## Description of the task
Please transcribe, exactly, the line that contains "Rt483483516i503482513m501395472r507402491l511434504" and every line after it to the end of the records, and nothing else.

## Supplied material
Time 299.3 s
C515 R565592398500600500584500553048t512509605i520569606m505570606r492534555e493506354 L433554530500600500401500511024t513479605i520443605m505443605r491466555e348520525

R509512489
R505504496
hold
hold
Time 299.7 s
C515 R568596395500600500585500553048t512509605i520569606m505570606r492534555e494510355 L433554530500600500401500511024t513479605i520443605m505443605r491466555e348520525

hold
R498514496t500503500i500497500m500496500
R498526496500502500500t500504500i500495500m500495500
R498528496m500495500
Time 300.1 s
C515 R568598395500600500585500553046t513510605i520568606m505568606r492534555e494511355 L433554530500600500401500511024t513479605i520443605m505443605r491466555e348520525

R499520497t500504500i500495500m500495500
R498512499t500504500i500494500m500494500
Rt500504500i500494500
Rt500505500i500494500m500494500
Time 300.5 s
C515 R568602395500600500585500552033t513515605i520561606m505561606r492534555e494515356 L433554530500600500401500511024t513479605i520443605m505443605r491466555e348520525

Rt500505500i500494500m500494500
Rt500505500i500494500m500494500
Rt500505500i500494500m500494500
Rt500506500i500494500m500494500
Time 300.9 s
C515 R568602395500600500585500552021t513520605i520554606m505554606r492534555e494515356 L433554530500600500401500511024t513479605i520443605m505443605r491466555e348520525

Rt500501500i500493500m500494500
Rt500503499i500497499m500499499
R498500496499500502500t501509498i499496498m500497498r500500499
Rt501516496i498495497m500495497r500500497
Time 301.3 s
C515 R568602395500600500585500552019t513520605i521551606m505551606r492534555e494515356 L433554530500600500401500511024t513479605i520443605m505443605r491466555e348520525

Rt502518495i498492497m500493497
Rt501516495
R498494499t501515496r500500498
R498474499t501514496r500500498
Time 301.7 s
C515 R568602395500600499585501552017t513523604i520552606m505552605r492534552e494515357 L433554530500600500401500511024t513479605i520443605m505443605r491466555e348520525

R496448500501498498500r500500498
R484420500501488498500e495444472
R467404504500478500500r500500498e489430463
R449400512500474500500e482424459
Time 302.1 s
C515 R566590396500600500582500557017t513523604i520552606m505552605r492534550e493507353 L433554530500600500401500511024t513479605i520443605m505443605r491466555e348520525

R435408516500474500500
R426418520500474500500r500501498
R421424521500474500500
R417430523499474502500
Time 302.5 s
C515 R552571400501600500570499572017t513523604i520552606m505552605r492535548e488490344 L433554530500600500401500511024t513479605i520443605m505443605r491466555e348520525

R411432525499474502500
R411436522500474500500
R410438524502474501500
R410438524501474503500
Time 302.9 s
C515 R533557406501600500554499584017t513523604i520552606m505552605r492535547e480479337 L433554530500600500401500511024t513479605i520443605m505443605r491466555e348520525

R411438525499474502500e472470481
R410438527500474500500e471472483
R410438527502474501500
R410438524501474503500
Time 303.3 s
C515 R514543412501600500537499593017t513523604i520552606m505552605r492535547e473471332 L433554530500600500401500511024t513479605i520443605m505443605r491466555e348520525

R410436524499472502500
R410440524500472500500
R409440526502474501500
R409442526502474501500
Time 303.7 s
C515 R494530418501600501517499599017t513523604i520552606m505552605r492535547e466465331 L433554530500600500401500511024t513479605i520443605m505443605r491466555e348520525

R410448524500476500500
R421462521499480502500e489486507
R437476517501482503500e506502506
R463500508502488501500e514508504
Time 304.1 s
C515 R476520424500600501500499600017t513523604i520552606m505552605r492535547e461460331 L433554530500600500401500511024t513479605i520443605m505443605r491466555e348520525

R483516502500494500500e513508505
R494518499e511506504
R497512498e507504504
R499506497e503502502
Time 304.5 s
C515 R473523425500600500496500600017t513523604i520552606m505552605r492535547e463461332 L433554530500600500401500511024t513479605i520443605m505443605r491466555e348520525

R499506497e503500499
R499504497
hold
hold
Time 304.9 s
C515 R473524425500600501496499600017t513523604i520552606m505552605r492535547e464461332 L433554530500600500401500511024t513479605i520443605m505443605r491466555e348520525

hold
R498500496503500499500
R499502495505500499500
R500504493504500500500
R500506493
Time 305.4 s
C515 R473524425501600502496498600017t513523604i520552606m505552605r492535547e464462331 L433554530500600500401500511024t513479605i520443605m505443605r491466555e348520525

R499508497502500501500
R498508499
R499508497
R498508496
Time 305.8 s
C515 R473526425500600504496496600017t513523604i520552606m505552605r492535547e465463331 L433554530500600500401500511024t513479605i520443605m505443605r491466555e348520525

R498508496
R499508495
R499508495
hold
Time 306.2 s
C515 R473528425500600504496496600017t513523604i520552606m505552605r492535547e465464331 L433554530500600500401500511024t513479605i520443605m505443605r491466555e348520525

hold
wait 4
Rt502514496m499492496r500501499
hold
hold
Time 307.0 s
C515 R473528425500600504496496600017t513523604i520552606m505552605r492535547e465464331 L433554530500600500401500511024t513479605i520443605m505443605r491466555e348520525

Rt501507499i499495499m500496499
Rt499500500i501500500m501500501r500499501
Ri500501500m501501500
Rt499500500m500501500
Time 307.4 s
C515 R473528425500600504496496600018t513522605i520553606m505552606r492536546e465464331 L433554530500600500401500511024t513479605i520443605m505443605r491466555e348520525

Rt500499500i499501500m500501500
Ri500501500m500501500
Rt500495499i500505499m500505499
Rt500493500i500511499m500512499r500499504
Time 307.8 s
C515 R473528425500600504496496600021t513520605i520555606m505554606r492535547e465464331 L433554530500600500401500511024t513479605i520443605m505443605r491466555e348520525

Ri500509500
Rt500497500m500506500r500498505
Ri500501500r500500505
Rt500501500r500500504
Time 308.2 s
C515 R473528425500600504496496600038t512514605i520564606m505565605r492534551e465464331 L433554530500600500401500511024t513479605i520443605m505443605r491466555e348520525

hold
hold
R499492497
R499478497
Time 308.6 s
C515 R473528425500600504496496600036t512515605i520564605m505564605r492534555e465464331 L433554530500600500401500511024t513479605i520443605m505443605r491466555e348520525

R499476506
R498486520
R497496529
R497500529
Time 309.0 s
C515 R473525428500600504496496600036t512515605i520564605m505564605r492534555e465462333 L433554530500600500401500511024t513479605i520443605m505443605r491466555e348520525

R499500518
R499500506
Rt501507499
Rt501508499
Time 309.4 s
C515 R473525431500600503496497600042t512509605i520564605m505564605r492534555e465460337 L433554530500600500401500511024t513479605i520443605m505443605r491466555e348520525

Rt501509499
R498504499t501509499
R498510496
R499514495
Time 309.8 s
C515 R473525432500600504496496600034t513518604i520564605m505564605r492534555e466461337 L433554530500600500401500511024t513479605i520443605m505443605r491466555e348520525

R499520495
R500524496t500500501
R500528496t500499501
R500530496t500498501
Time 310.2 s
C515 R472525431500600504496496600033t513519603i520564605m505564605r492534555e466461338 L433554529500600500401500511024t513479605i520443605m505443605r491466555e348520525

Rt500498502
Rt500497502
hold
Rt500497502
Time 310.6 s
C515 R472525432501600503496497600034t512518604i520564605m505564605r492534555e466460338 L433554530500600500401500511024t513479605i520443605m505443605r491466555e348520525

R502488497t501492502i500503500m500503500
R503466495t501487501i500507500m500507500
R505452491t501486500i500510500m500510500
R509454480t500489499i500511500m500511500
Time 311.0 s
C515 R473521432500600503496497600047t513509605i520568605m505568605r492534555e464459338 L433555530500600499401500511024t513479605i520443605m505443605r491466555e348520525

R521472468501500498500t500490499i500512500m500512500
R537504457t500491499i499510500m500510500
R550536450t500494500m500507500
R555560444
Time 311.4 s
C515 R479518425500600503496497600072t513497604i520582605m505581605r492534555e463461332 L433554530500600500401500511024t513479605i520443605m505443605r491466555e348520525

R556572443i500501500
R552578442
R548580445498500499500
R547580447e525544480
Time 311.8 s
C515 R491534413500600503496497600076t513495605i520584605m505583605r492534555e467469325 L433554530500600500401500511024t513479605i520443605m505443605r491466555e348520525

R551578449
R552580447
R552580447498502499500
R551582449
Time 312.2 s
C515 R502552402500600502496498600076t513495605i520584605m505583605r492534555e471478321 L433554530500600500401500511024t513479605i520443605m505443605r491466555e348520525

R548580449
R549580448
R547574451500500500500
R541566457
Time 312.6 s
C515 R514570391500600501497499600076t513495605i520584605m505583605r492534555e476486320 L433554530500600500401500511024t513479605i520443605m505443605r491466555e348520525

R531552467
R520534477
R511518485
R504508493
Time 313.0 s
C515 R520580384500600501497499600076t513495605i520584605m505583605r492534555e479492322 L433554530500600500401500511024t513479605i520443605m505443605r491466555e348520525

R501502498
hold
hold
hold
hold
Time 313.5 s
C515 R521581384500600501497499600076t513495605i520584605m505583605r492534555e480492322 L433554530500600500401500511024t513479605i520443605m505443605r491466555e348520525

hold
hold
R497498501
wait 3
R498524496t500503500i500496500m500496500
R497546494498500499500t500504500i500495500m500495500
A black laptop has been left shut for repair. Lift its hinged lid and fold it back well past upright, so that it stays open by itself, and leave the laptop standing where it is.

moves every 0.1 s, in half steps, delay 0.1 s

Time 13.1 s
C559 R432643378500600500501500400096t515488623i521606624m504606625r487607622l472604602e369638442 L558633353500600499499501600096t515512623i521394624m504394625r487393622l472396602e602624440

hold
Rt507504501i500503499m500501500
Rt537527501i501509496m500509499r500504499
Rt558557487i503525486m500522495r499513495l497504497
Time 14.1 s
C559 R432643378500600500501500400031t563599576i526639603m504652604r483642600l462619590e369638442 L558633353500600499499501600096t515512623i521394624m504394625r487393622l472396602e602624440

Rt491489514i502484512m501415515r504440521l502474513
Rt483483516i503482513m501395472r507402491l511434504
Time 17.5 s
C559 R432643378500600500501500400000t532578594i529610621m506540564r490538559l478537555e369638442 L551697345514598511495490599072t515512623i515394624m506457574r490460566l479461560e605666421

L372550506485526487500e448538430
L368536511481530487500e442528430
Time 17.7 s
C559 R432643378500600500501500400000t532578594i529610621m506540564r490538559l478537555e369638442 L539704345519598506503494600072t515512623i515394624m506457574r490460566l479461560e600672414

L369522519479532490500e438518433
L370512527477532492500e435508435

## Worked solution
Rt483483516i503482513m501395472r507402491l511434504
Time 17.5 s
C559 R432643378500600500501500400000t532578594i529610621m506540564r490538559l478537555e369638442 L551697345514598511495490599072t515512623i515394624m506457574r490460566l479461560e605666421

L372550506485526487500e448538430
L368536511481530487500e442528430
Time 17.7 s
C559 R432643378500600500501500400000t532578594i529610621m506540564r490538559l478537555e369638442 L539704345519598506503494600072t515512623i515394624m506457574r490460566l479461560e600672414

L369522519479532490500e438518433
L370512527477532492500e435508435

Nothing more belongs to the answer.